Promesse de bonheur

Une fête réu­nis­sait tous mes amis, jusqu’aux plus anciens, cama­rades de jeu et d’é­cole. Comme je déam­bu­lais par­mi eux, je remar­quais en out­re des voisins, et d’abord ce cou­ple de paysans aux habits frustes. Les car­ac­tères des uns et des autres m’ap­pa­rais­saient avec net­teté, mais à la vue de cette galerie je ressen­tais un grand ennui ne sachant pourquoi, depuis le temps que je me tenais à l’é­cart de la société, j’avais soudain accep­té d’or­gan­is­er cette soirée. Cepen­dant, je m’ac­quit­tais de ma tâche d’hôte, veil­lant à ce que cha­cun, selon son bon plaisir, puisse boire, échang­er, dormir, se promen­er, faire du sport ou vom­ir. Je m’ar­rê­tais devant K. Assis sur la ban­quette d’un com­par­ti­ment lui fai­saient face les deux paysans. “Mon dieu, me dis­ais-je, s’ils ne trou­vent rien à dire à ce mal­heureux K. qui est le plus sim­ple de mes amis, qu’en sera-t-il des autres?” Et, plus ennuyé encore, je me réjouis­sais du moment où tous par­ti­raient, dis­paraî­traient pour ne plus reparaître.

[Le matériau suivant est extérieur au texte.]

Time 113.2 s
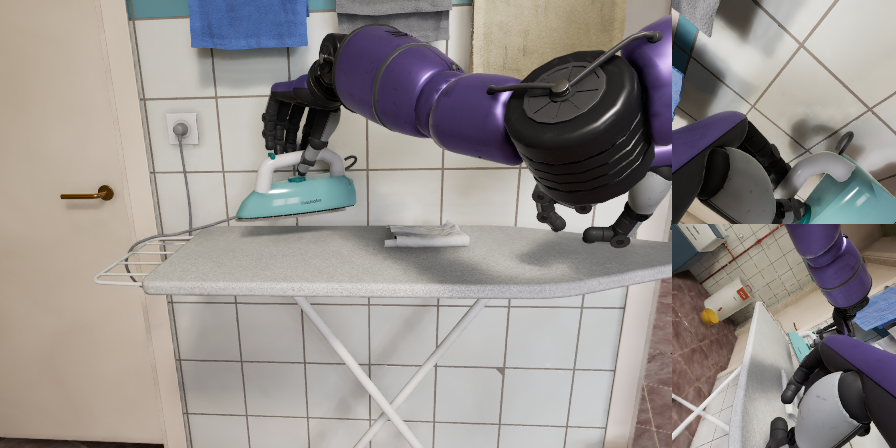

Comme s’ils avaient com­pris, tous emprun­taient à la queue-leu-leu un pont naturel en forme d’arche con­duisant à tra­vers le ciel sur la place d’un vil­lage de mon­tagne entouré de granges et de chalets où la vie s’é­coulait selon la tra­di­tion et je mar­chais à leur suite, pris de ver­tige mais fasciné .
Le lende­main, je lis Depuis Sils-Maria d’Adorno: “Depuis les hau­teurs, les vil­lages ont l’air mobiles, sans fon­da­tions, comme posés là par une main légère. Il ne émane une promesse de bon­heur sem­blable à celle du jou­et qui éveille des fan­tasmes de géant: on pour­rait en faire ce que l’on veut.”